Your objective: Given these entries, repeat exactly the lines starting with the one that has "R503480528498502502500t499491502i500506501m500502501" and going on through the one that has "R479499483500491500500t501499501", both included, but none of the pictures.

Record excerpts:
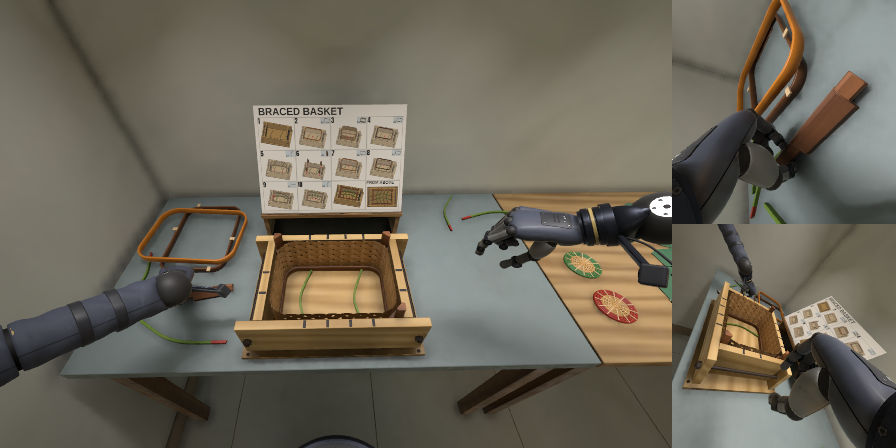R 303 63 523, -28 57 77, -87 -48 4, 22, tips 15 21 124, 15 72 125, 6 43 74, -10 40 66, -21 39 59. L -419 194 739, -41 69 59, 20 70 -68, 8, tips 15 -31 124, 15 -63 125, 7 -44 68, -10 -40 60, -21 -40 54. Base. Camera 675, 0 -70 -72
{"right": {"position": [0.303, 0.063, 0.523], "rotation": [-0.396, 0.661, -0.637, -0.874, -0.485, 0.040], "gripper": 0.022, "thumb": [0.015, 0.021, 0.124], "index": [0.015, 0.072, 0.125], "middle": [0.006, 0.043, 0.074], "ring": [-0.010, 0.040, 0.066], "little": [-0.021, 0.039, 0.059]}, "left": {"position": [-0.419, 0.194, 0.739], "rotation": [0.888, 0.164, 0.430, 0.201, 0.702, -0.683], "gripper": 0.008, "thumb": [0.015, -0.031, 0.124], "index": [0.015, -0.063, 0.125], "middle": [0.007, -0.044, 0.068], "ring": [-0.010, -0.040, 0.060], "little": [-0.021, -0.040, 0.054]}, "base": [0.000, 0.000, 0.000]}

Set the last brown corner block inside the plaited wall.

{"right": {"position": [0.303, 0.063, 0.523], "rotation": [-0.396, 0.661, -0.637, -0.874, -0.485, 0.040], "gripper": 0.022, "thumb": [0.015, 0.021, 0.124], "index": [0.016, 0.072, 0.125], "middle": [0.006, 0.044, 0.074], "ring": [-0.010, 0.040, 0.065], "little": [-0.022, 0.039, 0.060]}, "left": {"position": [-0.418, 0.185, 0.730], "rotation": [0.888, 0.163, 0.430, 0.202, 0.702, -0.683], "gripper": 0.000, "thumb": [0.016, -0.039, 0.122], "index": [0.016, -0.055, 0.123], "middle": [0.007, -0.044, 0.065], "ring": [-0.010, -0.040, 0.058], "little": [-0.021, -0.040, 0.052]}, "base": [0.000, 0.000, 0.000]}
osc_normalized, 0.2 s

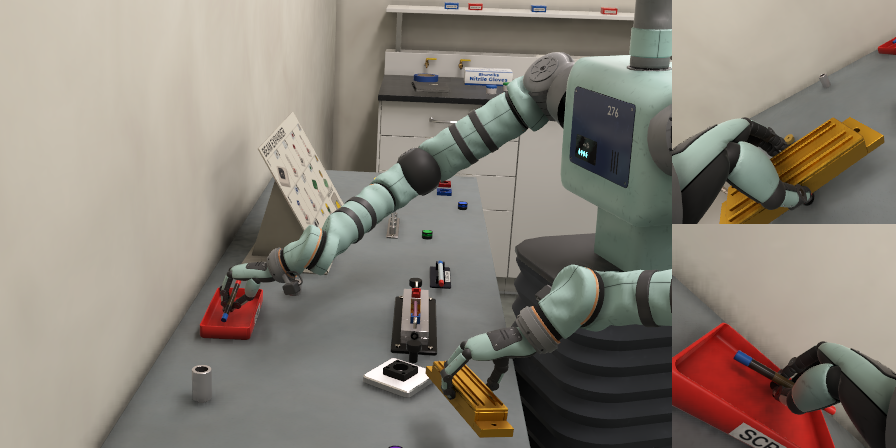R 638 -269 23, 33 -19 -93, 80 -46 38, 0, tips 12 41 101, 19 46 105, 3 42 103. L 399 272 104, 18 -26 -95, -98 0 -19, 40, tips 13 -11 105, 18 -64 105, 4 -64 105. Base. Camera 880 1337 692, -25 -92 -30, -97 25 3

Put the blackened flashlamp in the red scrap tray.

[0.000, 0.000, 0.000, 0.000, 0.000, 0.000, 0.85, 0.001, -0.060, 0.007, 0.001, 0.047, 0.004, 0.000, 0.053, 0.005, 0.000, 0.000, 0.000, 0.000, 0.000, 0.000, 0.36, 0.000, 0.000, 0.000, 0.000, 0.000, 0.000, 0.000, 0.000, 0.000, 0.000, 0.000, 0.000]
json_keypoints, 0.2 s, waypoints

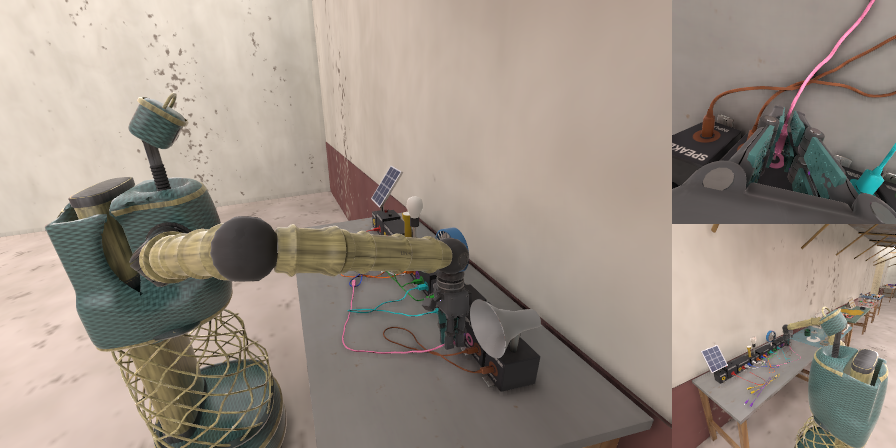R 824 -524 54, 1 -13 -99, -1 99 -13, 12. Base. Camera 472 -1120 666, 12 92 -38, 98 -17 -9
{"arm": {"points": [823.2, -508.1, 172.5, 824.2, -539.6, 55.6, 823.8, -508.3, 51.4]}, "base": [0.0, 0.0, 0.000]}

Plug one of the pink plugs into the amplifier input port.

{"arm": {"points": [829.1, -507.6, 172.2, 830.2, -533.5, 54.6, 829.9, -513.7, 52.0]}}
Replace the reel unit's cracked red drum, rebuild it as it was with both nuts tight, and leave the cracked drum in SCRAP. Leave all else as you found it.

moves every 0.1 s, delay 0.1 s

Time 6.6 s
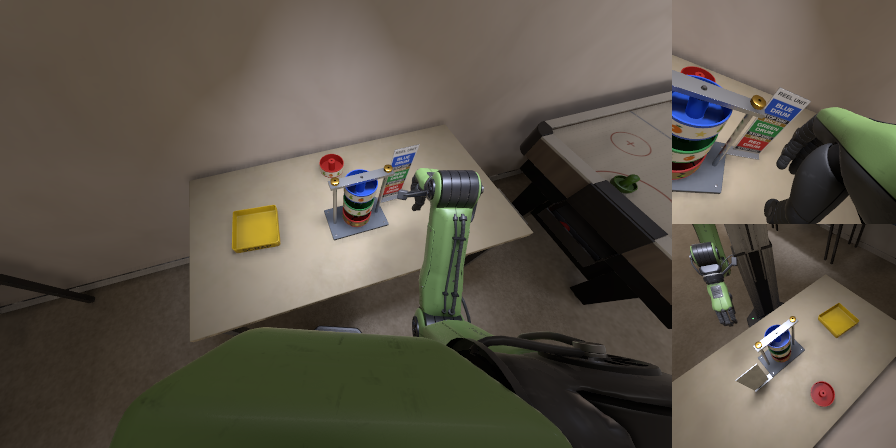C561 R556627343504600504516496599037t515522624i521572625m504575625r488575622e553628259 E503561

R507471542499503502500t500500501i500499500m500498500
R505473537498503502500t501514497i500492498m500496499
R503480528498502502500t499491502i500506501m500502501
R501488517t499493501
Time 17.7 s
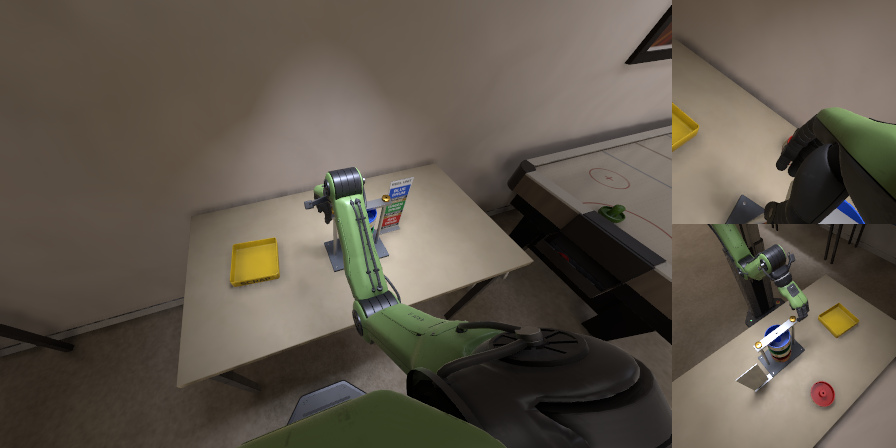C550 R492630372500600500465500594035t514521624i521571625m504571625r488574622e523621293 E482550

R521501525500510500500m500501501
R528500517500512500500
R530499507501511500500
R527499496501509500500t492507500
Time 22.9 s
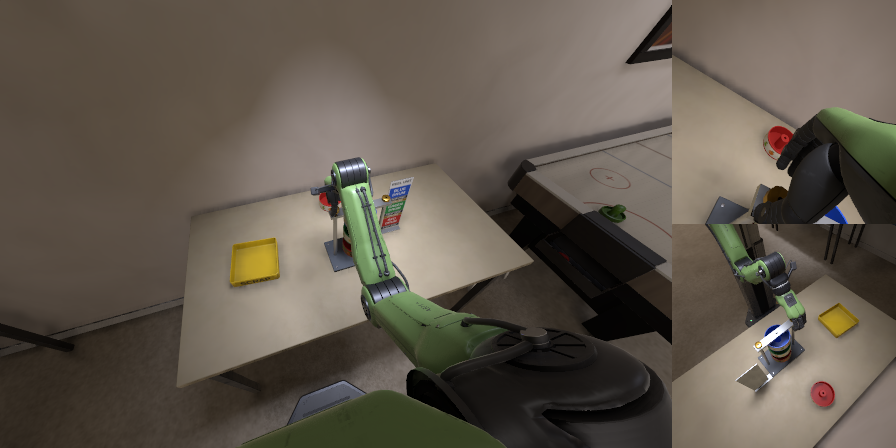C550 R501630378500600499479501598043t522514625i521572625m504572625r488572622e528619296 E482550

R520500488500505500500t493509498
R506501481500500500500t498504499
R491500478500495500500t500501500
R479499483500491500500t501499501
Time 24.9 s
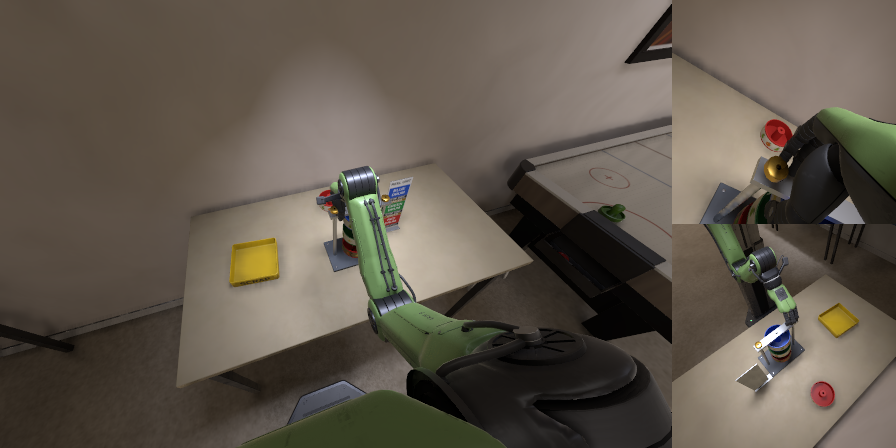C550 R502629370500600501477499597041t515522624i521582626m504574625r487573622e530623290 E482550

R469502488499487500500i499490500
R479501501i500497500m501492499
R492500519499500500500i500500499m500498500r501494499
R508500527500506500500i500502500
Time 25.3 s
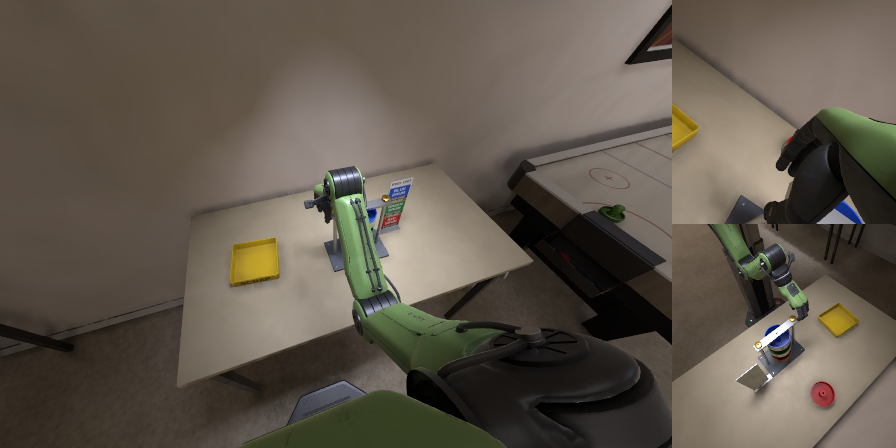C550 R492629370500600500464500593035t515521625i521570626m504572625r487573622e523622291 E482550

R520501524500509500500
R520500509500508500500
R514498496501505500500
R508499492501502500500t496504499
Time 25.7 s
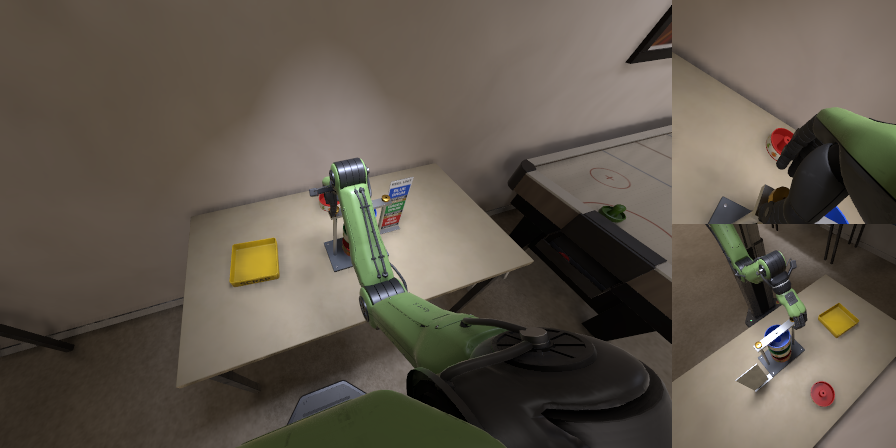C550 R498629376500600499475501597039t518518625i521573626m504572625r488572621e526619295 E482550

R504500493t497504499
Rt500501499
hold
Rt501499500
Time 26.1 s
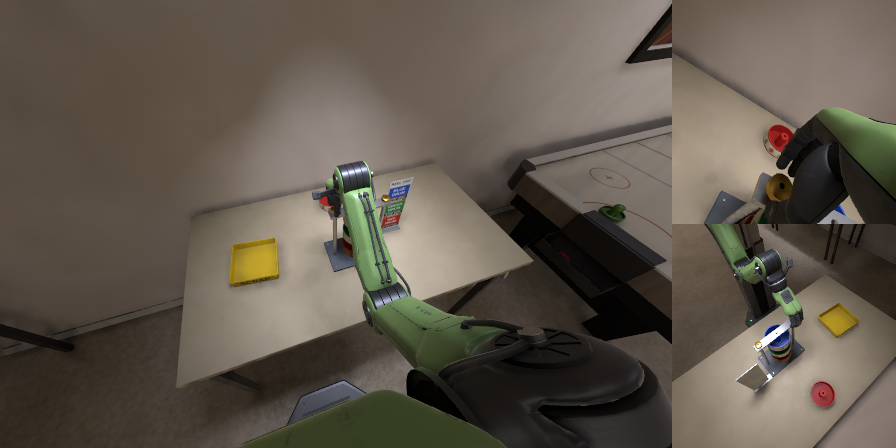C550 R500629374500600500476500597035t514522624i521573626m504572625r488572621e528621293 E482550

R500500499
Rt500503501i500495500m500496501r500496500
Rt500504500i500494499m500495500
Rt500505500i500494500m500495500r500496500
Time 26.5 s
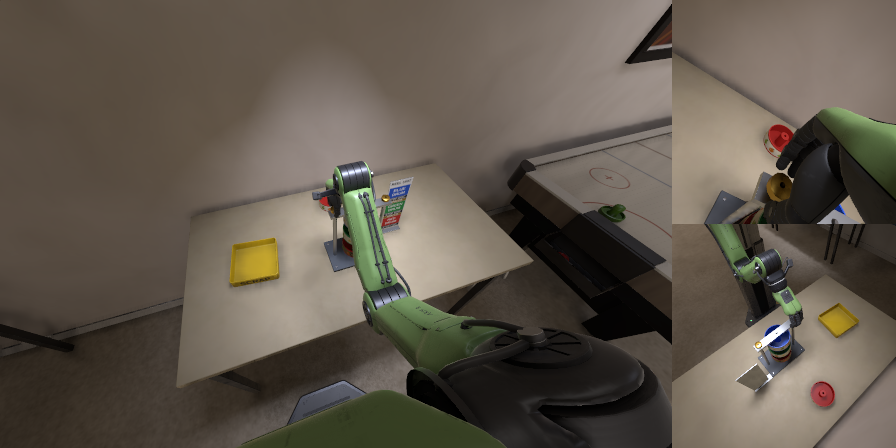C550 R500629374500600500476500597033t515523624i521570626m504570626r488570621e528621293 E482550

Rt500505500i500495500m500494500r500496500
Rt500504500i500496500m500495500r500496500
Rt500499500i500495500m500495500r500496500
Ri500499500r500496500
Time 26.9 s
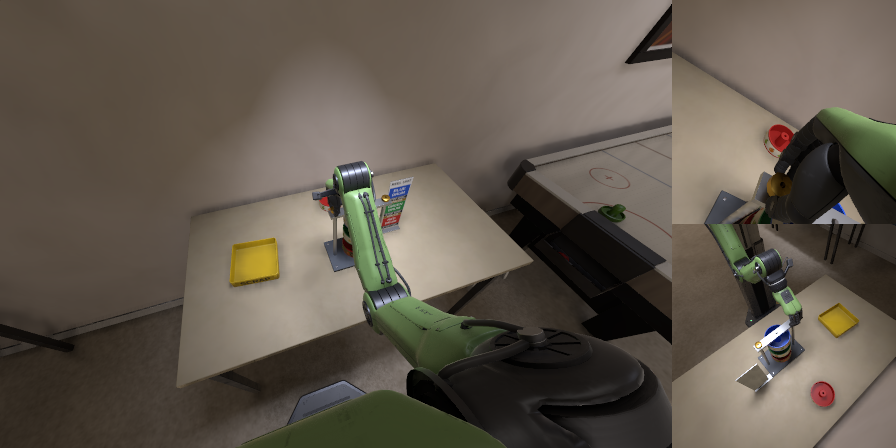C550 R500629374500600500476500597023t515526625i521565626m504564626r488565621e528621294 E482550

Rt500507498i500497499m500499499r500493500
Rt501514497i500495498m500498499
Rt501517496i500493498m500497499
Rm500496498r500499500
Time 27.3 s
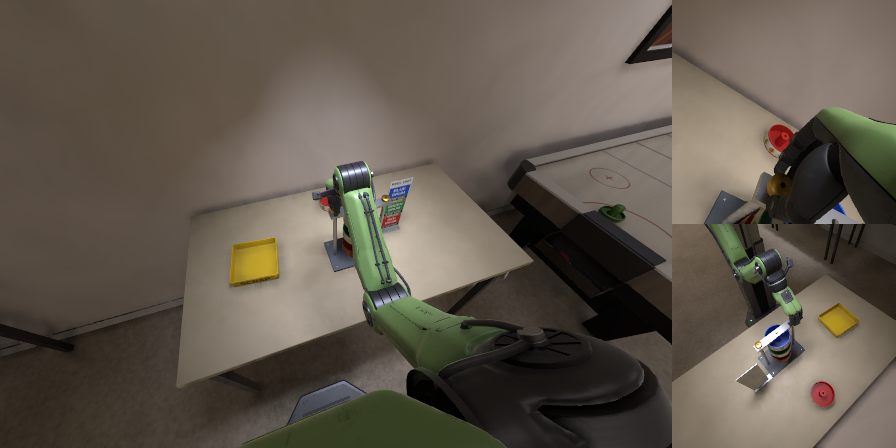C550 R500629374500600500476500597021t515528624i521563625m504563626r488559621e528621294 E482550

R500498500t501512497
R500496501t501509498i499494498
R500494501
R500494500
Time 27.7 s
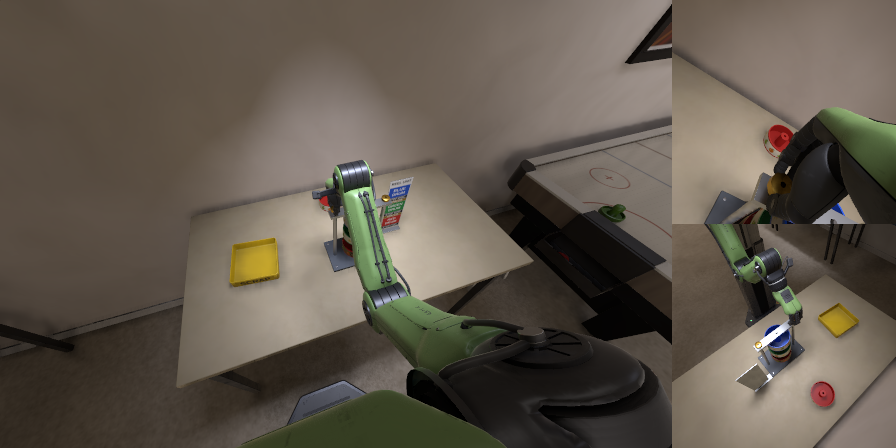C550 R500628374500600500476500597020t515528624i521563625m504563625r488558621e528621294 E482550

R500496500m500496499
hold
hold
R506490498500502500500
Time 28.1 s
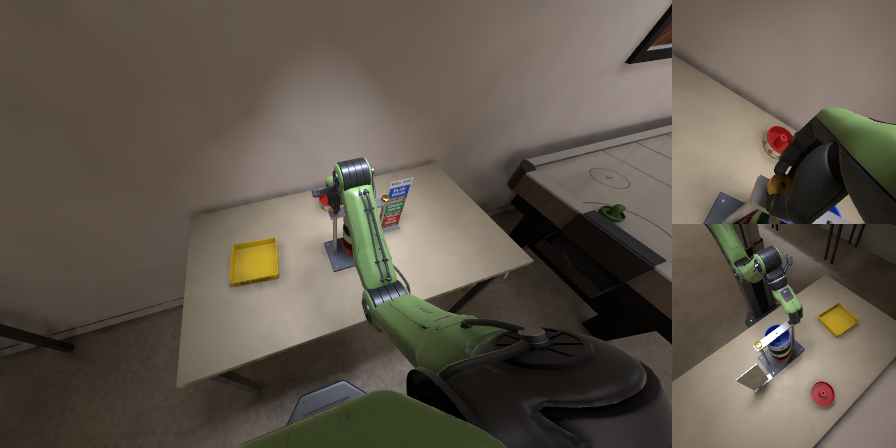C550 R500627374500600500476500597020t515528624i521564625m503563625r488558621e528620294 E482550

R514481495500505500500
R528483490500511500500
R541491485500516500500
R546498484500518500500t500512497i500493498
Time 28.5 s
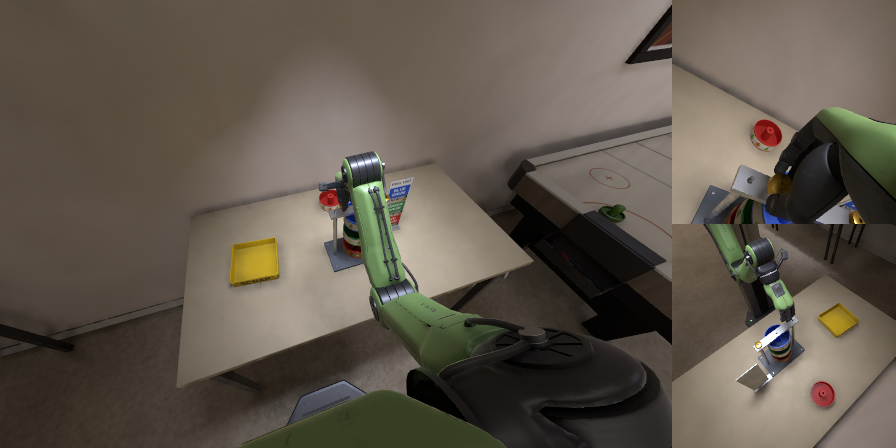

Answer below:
R503480528498502502500t499491502i500506501m500502501
R501488517t499493501
Time 17.7 s
C550 R492630372500600500465500594035t514521624i521571625m504571625r488574622e523621293 E482550

R521501525500510500500m500501501
R528500517500512500500
R530499507501511500500
R527499496501509500500t492507500
Time 22.9 s
C550 R501630378500600499479501598043t522514625i521572625m504572625r488572622e528619296 E482550

R520500488500505500500t493509498
R506501481500500500500t498504499
R491500478500495500500t500501500
R479499483500491500500t501499501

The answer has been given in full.